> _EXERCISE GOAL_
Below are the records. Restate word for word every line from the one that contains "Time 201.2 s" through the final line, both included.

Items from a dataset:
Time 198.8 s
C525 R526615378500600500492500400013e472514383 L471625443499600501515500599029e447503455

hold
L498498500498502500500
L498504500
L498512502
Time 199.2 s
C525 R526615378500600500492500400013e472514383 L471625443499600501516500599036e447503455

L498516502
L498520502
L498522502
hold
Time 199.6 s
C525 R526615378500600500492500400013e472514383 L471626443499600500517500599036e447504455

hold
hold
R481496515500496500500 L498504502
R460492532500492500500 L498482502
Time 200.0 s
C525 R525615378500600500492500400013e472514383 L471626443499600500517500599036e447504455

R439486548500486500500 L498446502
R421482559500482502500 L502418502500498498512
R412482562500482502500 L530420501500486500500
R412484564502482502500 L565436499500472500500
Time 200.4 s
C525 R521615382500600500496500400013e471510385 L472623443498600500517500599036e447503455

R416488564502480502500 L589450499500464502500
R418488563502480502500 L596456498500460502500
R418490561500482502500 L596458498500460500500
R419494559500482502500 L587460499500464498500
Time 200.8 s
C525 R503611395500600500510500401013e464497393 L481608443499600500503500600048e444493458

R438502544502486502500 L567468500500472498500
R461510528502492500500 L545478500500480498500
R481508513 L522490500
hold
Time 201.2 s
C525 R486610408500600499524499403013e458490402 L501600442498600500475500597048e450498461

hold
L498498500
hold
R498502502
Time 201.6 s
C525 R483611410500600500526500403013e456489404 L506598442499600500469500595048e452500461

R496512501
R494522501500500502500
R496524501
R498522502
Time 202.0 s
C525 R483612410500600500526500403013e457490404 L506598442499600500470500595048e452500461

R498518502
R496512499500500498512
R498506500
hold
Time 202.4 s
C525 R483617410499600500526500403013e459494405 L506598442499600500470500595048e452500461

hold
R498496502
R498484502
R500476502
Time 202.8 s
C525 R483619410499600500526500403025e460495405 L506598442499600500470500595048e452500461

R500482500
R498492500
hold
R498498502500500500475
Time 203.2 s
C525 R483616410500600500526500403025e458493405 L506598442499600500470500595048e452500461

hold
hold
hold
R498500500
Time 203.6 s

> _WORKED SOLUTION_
Time 201.2 s
C525 R486610408500600499524499403013e458490402 L501600442498600500475500597048e450498461

hold
L498498500
hold
R498502502
Time 201.6 s
C525 R483611410500600500526500403013e456489404 L506598442499600500469500595048e452500461

R496512501
R494522501500500502500
R496524501
R498522502
Time 202.0 s
C525 R483612410500600500526500403013e457490404 L506598442499600500470500595048e452500461

R498518502
R496512499500500498512
R498506500
hold
Time 202.4 s
C525 R483617410499600500526500403013e459494405 L506598442499600500470500595048e452500461

hold
R498496502
R498484502
R500476502
Time 202.8 s
C525 R483619410499600500526500403025e460495405 L506598442499600500470500595048e452500461

R500482500
R498492500
hold
R498498502500500500475
Time 203.2 s
C525 R483616410500600500526500403025e458493405 L506598442499600500470500595048e452500461

hold
hold
hold
R498500500
Time 203.6 s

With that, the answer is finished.